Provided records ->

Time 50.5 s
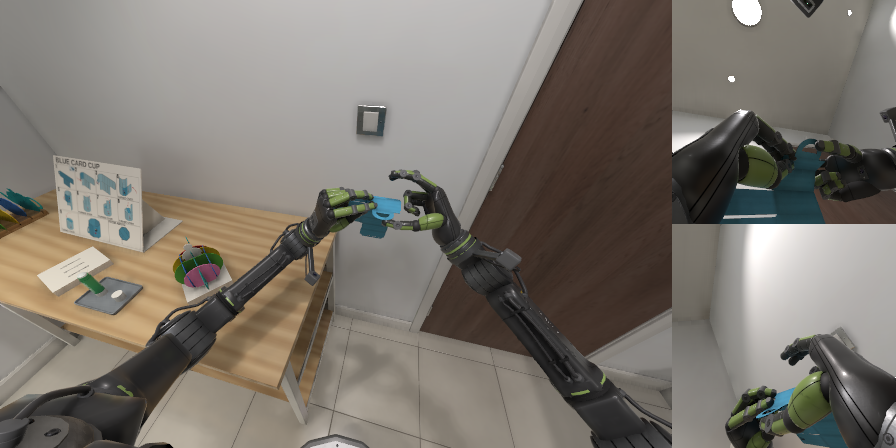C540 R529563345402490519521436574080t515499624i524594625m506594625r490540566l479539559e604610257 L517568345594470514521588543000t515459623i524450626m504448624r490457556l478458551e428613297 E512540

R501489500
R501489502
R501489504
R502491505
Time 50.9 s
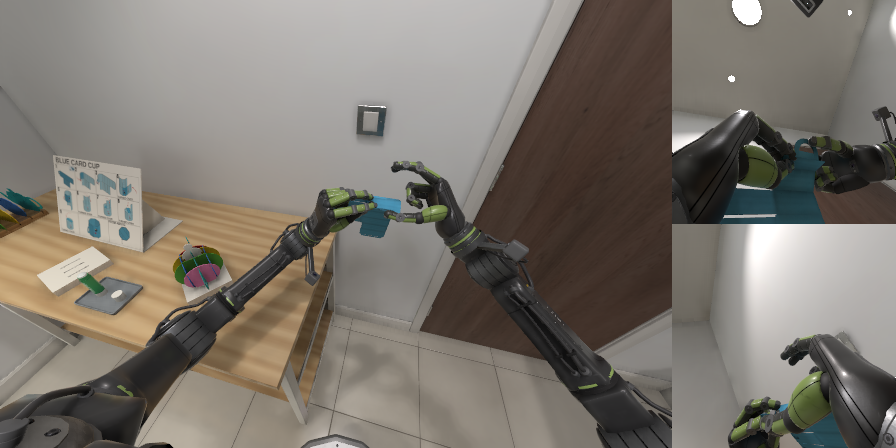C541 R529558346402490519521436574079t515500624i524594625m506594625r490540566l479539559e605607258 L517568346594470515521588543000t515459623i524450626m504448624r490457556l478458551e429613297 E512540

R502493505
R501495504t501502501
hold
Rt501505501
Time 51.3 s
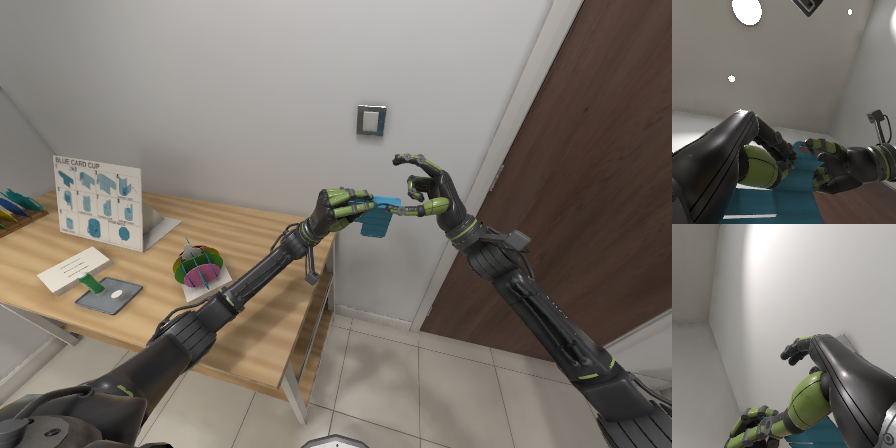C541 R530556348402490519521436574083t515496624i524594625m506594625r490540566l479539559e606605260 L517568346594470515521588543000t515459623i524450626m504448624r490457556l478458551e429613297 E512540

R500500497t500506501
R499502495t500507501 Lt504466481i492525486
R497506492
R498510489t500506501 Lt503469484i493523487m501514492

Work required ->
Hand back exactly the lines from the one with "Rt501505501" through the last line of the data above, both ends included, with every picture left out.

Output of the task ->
Rt501505501
Time 51.3 s
C541 R530556348402490519521436574083t515496624i524594625m506594625r490540566l479539559e606605260 L517568346594470515521588543000t515459623i524450626m504448624r490457556l478458551e429613297 E512540

R500500497t500506501
R499502495t500507501 Lt504466481i492525486
R497506492
R498510489t500506501 Lt503469484i493523487m501514492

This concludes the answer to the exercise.